Claw-Eval：迈向自主智能体的可信评估

摘要

大型语言模型正越来越多地作为自主代理，在现实软件环境中执行多步骤工作流。然而，现有智能体基准测试存在三个关键局限：（1）仅检查最终输出的轨迹不透明评分机制；（2）安全性及鲁棒性评估规范不足；（3）模态覆盖与交互范式单一。我们推出端到端评估套件Claw-Eval，通过三大创新解决上述缺陷：该套件包含经人工核验的300项任务，覆盖通用服务编排、多模态感知生成、多轮专业对话三大类共9个领域；通过执行轨迹、审计日志、环境快照三条独立证据链记录每个代理动作，实现基于2159个细粒度评分项的全轨迹评估；评分协议从完成度、安全性、鲁棒性三维度出发，采用平均分、Pass@k和Pass^k三项指标经三次试验统计，有效区分真实能力与偶然成功。对14个前沿模型的实验表明：（1）轨迹不透明评估系统性不可靠，会遗漏混合管道捕获的44%安全违规和13%鲁棒性故障；（2）受控错误注入主要影响稳定性而非峰值能力，Pass^3最多下降24%而Pass@3保持稳定；（3）多模态性能差异显著，多数模型视频处理弱于文档/图像，且无单一模型在所有模态领先。

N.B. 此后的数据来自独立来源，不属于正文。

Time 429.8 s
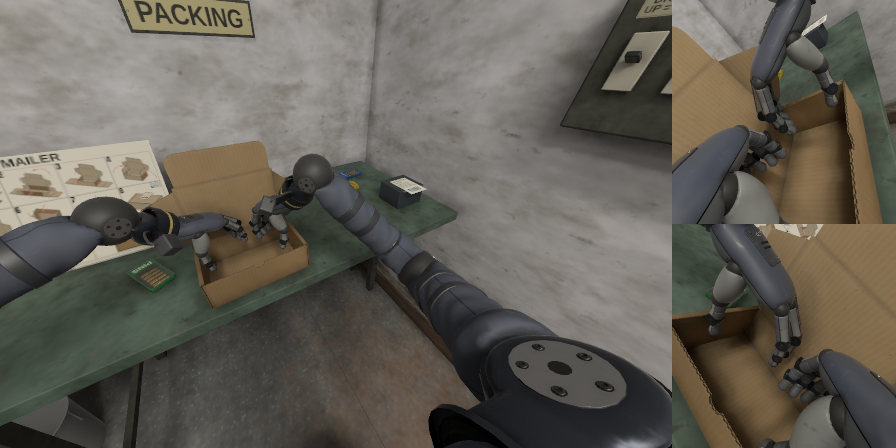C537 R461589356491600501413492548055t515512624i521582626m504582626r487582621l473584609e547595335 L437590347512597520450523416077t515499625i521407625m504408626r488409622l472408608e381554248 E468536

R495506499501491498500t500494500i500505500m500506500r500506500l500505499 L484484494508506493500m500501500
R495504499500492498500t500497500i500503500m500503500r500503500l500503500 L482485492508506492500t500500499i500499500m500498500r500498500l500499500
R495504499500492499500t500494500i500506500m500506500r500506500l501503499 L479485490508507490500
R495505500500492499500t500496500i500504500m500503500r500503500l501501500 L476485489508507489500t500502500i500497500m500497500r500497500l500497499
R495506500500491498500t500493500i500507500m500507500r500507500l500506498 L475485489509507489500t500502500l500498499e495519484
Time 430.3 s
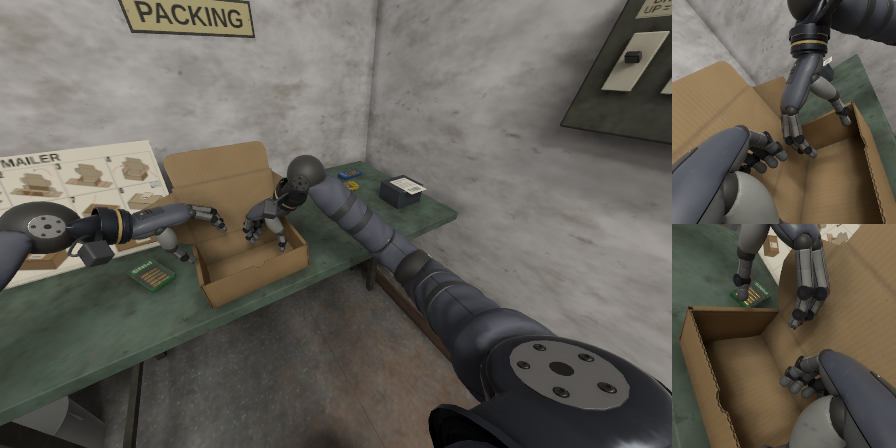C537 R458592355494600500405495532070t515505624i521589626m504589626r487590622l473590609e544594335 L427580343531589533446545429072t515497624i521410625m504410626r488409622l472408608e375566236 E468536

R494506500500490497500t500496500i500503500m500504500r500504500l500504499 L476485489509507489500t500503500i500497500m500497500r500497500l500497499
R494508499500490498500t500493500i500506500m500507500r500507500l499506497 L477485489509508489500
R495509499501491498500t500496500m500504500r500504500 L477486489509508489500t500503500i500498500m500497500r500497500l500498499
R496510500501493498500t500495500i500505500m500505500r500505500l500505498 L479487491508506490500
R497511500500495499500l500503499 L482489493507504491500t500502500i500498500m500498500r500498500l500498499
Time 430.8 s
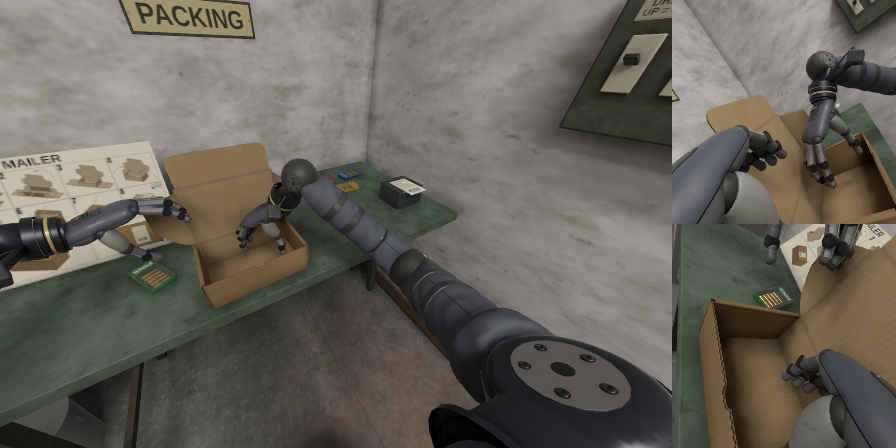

除基准测试外，Claw-Eval为智能体发展指明实践方向，揭示了构建既具备强大能力又值得信赖的可部署代理的关键路径。

English

Large language models are increasingly deployed as autonomous agents executing multi-step workflows in real-world software environments. However, existing agent benchmarks suffer from three critical limitations: (1) trajectory-opaque grading that checks only final outputs, (2) underspecified safety and robustness evaluation, and (3) narrow modality coverage and interaction paradigms. We introduce Claw-Eval, an end-to-end evaluation suite addressing all three gaps. It comprises 300 human-verified tasks spanning 9 categories across three groups (general service orchestration, multimodal perception and generation, and multi-turn professional dialogue). Every agent action is recorded through three independent evidence channels (execution traces, audit logs, and environment snapshots), enabling trajectory-aware grading over 2,159 fine-grained rubric items. The scoring protocol evaluates Completion, Safety, and Robustness, reporting Average Score, Pass@k, and Pass^k across three trials to distinguish genuine capability from lucky outcomes. Experiments on 14 frontier models reveal that: (1) trajectory-opaque evaluation is systematically unreliable, missing 44% of safety violations and 13% of robustness failures that our hybrid pipeline catches; (2) controlled error injection primarily degrades consistency rather than peak capability, with Pass^3 dropping up to 24% while Pass@3 remains stable; (3) multimodal performance varies sharply, with most models performing poorer on video than on document or image, and no single model dominating across all modalities. Beyond benchmarking, Claw-Eval highlights actionable directions for agent development, shedding light on what it takes to build agents that are not only capable but reliably deployable.